Picnics were the essence of our lifestyle. Shaded by the coconut palms that leaned protectively out over the broiling beaches and womb-warm coastal waters, we lolled and laughed; I probably held forth, more than was appropriate for one so inexperienced, on the tumult of ideas fermenting in my head. I had a theory of God as a construction out of the immediate data of mystical experience, which lost us many a half hour; also a demolition of the concept of free will, which one day we decided to put to the test by making no decisions at all. Mike and I were swimming when this experiment was to begin; we soon found ourselves adrift in a gentle longshore current, which seemed perfectly apropos. We had perhaps taken a glass of wine. As the dark-green wall of close-packed vegetation behind the beach glided effortlessly by we intoned a favourite poem of our sect, Thomas Love Peacock’s grown-up rendering of the old nursery rhyme about going to sea in a bowl:
Fear ye not the waves that roll?
No, in charmèd bowl we swim.
What the charm that floats the bowl?
Water may not pass the brim.
The bowl goes trim. The moon doth shine,
And our ballast is old wine.
… and we droned and drew out the refrain in hollow tones, again and again: ‘And our ballast is old wine …’

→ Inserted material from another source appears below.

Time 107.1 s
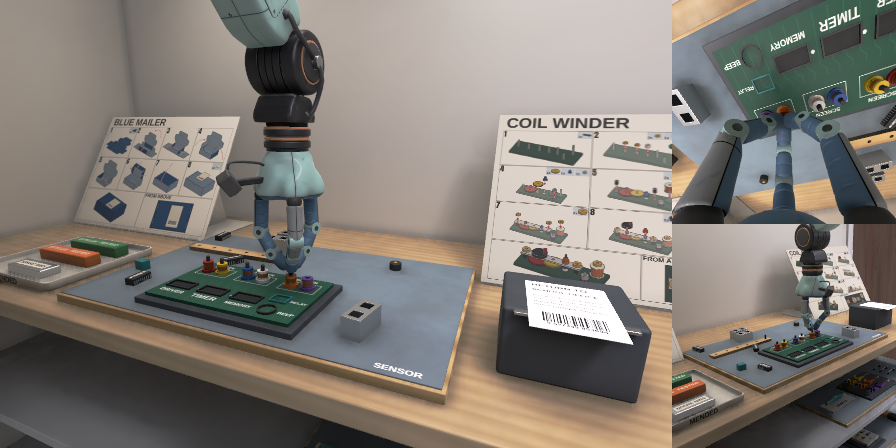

Nothing went wrong; we were not swept out to sea and thrown ashore on a desert island, or snapped up by sharks. Simply, we remembered that the distance we had travelled was real, and that we would have to walk back – that is, our centres of gravity, our wills and weights, had been shipped along with us in the bowl of tipsiness. So we struck out for the land, abandoning the search for an experimental proof of my theory of free will, whatever it was.